Rocks Cluster : Editing Network Configurations

After installing Rocks, and dirtying your hands playing with the configurations, then to your horror you realize that the setting you put for your eth0 and eth1 is not like you intended. Or you want to edit the IP address for eth0 or eth1 as given by your network administrator. So, what you can do?

In Rocks, the configuration is store in configuration files and mysql database. So, how to edit the network configuration?

First, login into your mysql console.

$ mysql -u root -p
Enter password :


Enter your root password for the machine. For example, if you use 'abcd1234' (don't use this password, it is a weakest password), put in 'abcd1234'.

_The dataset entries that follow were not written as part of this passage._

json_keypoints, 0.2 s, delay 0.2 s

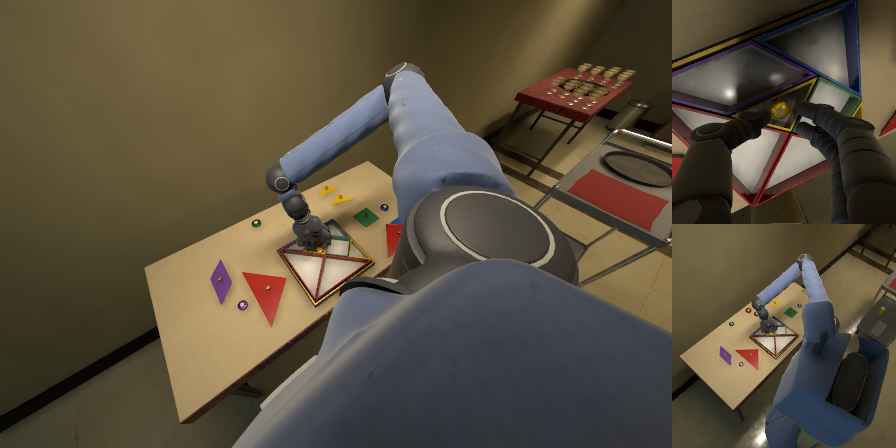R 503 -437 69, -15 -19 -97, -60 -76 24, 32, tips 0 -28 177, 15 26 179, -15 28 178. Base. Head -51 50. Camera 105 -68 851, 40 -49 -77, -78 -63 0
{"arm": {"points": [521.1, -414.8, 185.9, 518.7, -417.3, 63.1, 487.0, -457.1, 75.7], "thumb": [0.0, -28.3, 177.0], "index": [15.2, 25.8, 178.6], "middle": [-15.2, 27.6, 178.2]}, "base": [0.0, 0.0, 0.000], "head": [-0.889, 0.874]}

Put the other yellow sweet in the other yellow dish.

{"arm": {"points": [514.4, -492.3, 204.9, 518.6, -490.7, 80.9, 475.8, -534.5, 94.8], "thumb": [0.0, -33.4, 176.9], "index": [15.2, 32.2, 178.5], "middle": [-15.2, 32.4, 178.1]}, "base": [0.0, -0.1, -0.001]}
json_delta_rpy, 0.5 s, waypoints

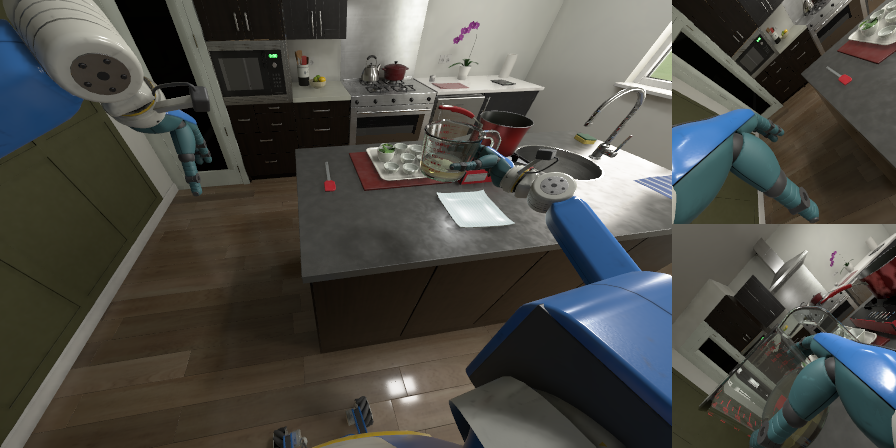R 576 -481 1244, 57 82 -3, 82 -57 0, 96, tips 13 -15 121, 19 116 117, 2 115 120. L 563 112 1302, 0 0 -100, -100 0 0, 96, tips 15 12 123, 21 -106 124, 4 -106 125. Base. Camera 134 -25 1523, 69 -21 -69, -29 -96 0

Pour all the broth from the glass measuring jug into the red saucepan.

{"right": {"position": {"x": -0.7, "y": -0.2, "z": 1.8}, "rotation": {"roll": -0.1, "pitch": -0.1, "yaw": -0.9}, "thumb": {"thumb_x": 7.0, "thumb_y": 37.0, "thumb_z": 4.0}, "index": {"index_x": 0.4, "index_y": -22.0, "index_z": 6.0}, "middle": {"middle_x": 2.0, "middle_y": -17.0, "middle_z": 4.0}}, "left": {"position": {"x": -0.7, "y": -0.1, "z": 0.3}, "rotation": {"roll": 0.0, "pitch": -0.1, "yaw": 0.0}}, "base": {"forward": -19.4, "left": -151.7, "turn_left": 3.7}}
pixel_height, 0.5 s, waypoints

You can view current databases available in your server.

mysql> show databases;
+-----------+
| Database |
+-----------+
| cluster |
| mysql |
| test |
| wordpress |
+-----------+
4 rows in set (0.00 sec)


You can ignore mysql, test and wordpress unless you want to do something on the 3 databases. For now, we will concentrate on cluster database.

mysql> use cluster;
Database changed

You can use show tables command on the console to list all the tables available in the cluster database. But for now, I will concentrate on network table.

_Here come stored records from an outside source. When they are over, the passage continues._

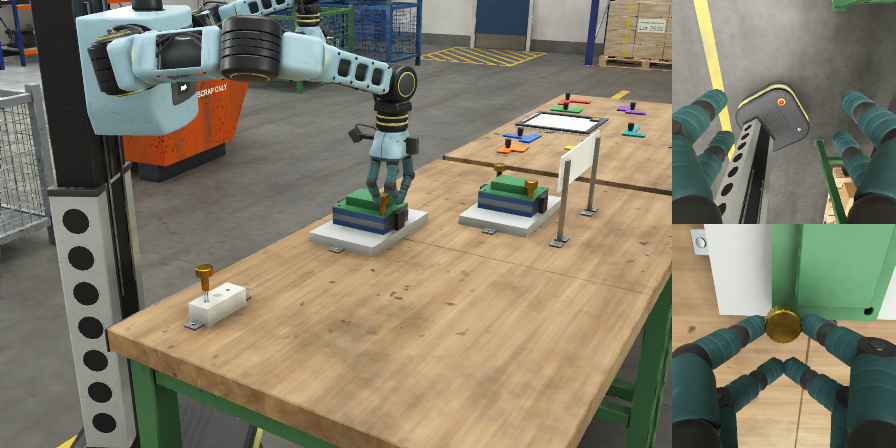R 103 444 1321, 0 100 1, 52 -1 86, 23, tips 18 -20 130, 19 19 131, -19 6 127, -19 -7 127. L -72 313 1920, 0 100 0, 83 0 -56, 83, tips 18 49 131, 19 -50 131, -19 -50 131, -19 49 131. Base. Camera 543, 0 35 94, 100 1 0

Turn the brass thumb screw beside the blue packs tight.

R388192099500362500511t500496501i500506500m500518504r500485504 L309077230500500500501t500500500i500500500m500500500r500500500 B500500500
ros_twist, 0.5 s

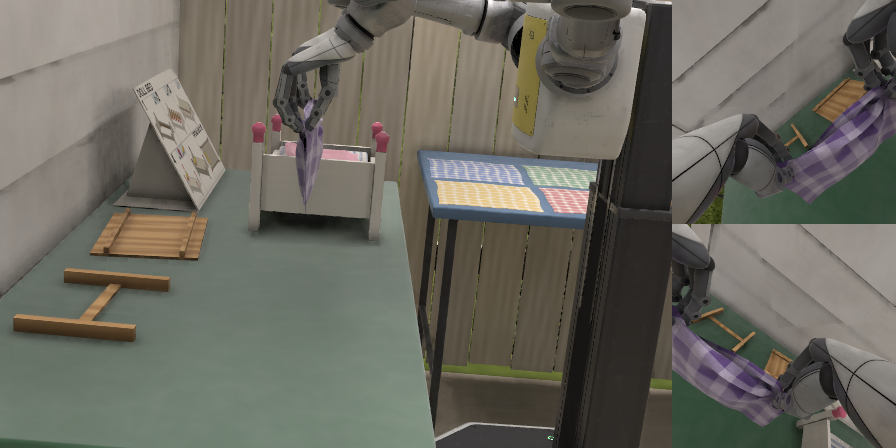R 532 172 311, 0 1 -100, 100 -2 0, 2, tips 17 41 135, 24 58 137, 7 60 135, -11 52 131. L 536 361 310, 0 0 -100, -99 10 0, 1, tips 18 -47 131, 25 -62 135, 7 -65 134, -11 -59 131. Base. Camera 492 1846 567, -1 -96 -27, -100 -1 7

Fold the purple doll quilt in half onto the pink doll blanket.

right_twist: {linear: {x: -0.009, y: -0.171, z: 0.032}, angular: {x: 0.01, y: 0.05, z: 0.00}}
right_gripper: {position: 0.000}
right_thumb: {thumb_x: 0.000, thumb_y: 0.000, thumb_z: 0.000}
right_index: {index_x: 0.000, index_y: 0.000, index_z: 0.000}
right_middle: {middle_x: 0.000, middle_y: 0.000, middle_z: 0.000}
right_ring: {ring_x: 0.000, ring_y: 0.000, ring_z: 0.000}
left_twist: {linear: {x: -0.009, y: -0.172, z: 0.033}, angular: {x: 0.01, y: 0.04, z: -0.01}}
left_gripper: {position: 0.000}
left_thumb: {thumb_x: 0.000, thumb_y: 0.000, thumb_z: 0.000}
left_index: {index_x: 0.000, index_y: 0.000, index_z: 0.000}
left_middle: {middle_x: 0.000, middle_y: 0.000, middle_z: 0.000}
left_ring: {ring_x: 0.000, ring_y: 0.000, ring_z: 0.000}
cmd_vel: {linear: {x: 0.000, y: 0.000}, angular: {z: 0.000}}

mysql> select * from networks;
+----+------+-------------------+-------------+---------------+---------------+
| ID | Node | MAC | IP | Netmask | Gateway | Name | Device | Module | Options | Comment |
+----+------+-------------------+-------------+---------------+---------------+
| 1 | 1 | theMac1| 192.168.1.3 | 255.255.255.0 | 192.168.1.254 | yourhost.yourdomain | eth0 | 3c59x | NULL | NULL |
| 2 | 1 | theMac2 | 192.168.0.1 | 255.255.255.0 | NULL | yourhost | eth1 | tg3 | NULL | NULL |
+----+------+-------------------+-------------+---------------+---------------+
2 rows in set (0.00 sec)


As you can see from the list, most of the network configuration is in the database. So, let say if you want to change the IP address from local into public IP use by your organization. And lets say the device that will bear the changes fall into eth0. So, do this sql statement.

mysql> update networks set ip='into.your.org.ip' where device='eth0';


Exit from mysql. Then execute this statement.

$ dbreport ifcfg eth0 yourhostname >> /etc/sysconfig/network-scripts/ifcfg-eth0

Restart your network or reboot your system to make sure the changes took effect.